Abstract
This project would be focused on a way to reduce the amount of manpower used for constant drone surveillance. Through the use of machine learning and facial recognition software, a target could be identified through a drone. This would then be paired with relative movement to the camera (ie the target moving in the camera's field of view) to move the drone and follow the target without any user input.
Problem Statement
Flying smaller drones, such as quadcopters, requires constant attention in order to both fly the drone and gather intelligence from the flight. This typically means that manpower must be spent on drone operation, reducing both the flexibility and capability of groups that are in combat zones. This project would hope to free up some of that manpower by allowing for troops to have a drone mode that is "set and forget." In addition, this mode would be independent of GPS devices, allowing for enhanced drone use in areas that might have limited GPS connectivity.
Proposal
The project can be broken down into three parts with an additional component at the end. First, there is the target identification software. This could be done with facial recognition software in order for the drone camera to be able to pick up individual people or types of objects (vehicles, animals, etc.). A subset of this would be to use additional machine learning to pick out individual faces and highlight them. The next part involves giving commands based on how the target moves in the camera's field of view. This involves creating codes that figures out where a target is on the screen (can be done by using the same bounding box that highlights them in step one) and then gives commands to the drone to either rotate, translate, or possibly move in elevation. The added component is in this step as distance between the drone's camera and target is necessary to make accurate movements. Third and finally, the commands need to be piped into actual flight computer commands that the drone can understand in order to make the movement in the drone.
Challenges and Unknowns
Creating code that is highly interwoven with hardware, such as in this case, is not that easy of a task. Going through each part of the project description from above, several problems will be highlighted. First, in the object/target identification stage, there is the issue that you will typically not have a great facial view of a target.
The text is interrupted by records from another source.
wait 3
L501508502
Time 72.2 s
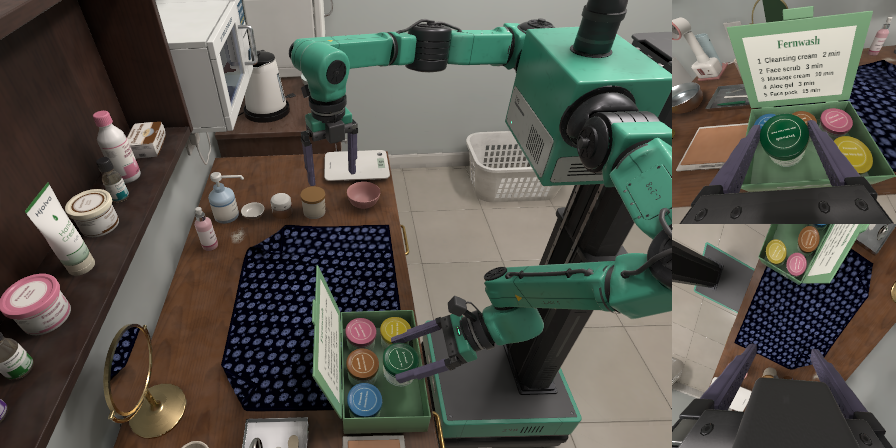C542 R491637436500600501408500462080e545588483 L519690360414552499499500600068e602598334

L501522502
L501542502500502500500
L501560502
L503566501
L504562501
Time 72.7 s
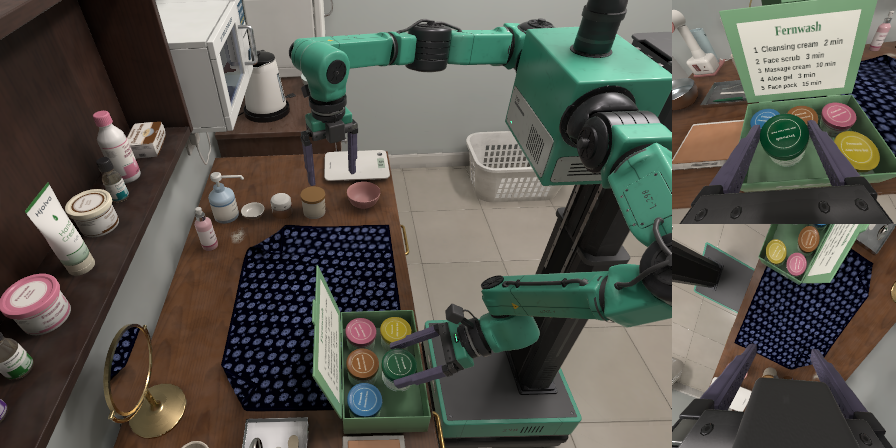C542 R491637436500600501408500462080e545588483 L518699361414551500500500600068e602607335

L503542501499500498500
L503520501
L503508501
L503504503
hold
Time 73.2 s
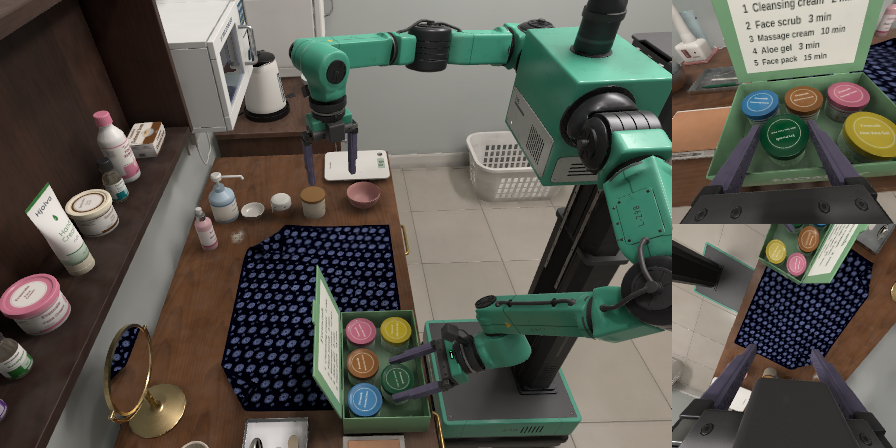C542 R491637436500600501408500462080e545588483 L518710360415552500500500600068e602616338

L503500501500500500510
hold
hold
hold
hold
This means that the differentiation between other objects of interest and the target itself would be hard to actually integrate, possibly meaning that the operator themselves might have to select between objects of interest. While some work has been done to make satellites and higher flying UAVs better at identifying objects, it still will be a lot of work to make a semi-accurate identification software. In the second phase, while laser/LIDAR range finders might help to find the actual camera distance, there is the fact that target might at time be lost and the program would need to be able to sense that and not make unwanted/unpredictable commands. Finally, the actual command implementation has several tough problems. Home-made simple simulations, online virtual environments, and actual commands to a physical flight controller on drones all use different coding methods, so piping commands from the movement code is very tricky to do correctly. Therefore there would be a challenge in trying to learn and use any manufacturers SDK or even develop a simple simulation for demonstration of the tracking code. An alternative with trying to integrate with a commercial platform that is complicated and ever-changing would be to use an open-source flight controller, although middleware and software experience would then be incredibly necessary. Some of these issues have already ben solved by a group at the University of Washington who have already designed a similar system (https://www.groundai.com/project/eye-in-the-sky-drone-based-object-tracking-and-3d-localization/1), but it is slightly different.
Comments
andrew.heier | 17 February 2021
As you mention, a number of…
As you mention, a number of the components for such a capability have been proven out in academic prototypes and limited commercial offerings. Object detection is pretty easy and 3D slam is currently widely studied, and high accuracy isn't critical for target tracking. Have you thought about the flight controller? This is where the SOCOM use case diverges from most commercial applications.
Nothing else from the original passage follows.